Monday, May 31, 2010

(Un)knowing

Opening to the power of intention, you begin knowing that conception, birth, and death are all natural aspects of the energy field of creation. Clinging to attempts to think or reason your way to intention is futile. By banishing doubt and trusting your intuitive feelings, you clear a space for the power of intention to flow through. This may sound like hocus-pocus, but I prefer to think of it as emptying my mind and entering the heart of mystery. Here, I set aside rational thoughts and open to the magic and excitement of an illuminating new awareness.
-Dr. Wayne W. Dyer The Power of Intention

My bright pink and orange paisley bag is packed and sitting beneath the fireplace mocking me. Small spurts of energy devoted to nesting projects are divided by long periods of reading and resting. I feel sluggish and exhausted most of the time and to say that I am restless would be a gross understatement. To add to my anticipation, each member of my family systematically checks in on me, offering sounds of sympathy, labor induction remedies, and most commonly "when is she gonna come out?!" Though it is more than easy to give in to my feelings of frustration and lack of control, I am seeking a new direction.

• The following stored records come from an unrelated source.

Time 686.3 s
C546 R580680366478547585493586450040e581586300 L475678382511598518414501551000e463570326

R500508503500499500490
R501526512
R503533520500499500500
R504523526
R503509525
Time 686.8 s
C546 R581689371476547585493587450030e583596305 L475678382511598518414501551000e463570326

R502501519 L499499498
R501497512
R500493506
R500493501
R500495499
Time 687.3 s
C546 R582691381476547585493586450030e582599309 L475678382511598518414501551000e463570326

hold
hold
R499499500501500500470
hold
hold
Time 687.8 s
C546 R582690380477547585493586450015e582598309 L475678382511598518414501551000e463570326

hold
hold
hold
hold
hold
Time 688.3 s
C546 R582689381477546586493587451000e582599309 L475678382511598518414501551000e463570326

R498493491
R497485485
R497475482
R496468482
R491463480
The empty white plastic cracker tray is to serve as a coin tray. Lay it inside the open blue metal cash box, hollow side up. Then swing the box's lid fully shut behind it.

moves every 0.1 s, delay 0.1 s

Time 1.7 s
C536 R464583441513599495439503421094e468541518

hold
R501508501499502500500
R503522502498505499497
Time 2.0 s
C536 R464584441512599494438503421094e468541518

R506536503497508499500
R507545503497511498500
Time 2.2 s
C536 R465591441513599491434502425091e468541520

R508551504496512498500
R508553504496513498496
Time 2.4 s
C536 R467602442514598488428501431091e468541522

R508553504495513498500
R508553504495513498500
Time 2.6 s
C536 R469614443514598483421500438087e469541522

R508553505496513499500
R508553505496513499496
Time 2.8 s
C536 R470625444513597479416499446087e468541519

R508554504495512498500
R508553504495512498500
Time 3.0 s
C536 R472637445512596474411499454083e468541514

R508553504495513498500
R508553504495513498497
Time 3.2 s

Modern medicine has taken much of the mystery and reality out of the experience of pregnancy and childbearing. We get ultrasounds every step of the way to tell us our baby's size, position, estimated age, and sex. Women can ask to be induced and receive drugs to numb their bodies against one of the most elemental and miraculous occurrences one can have. As a culture, we have abandoned all of our trust in the unknown and subjected ourselves to numerous invasive tests all in the vain of knowing more than we are meant to.

While my demeanor in the last week has been edgy to say the least, I am doing my best to let go of my attachment to knowing. Thoughts of when and how Tallulah will come into my arms have infiltrated my mind, but I am seeing that the small amount of energy I possess is better spent exploring the positive aspects of my situation. Perhaps my prolonged pregnancy is one last lesson offered to me by the universe before I become a mother; the lesson that patience and trust are virtues of ultimate achievement. While I am 55 pounds larger than my usual self, experience constant fluctuation in temperature and mood, have trouble standing or sitting for extended periods of time, and am in the bathroom more often than any other room of the house, I can still see (with the help of deep breathing, spiritual reading, and my mom) the value in this period of limbo. If all else fails, I remind myself that I have waited 40 weeks for her arrival, a few more days simply isn't a bad bargain for the wonderful gift I am soon to receive.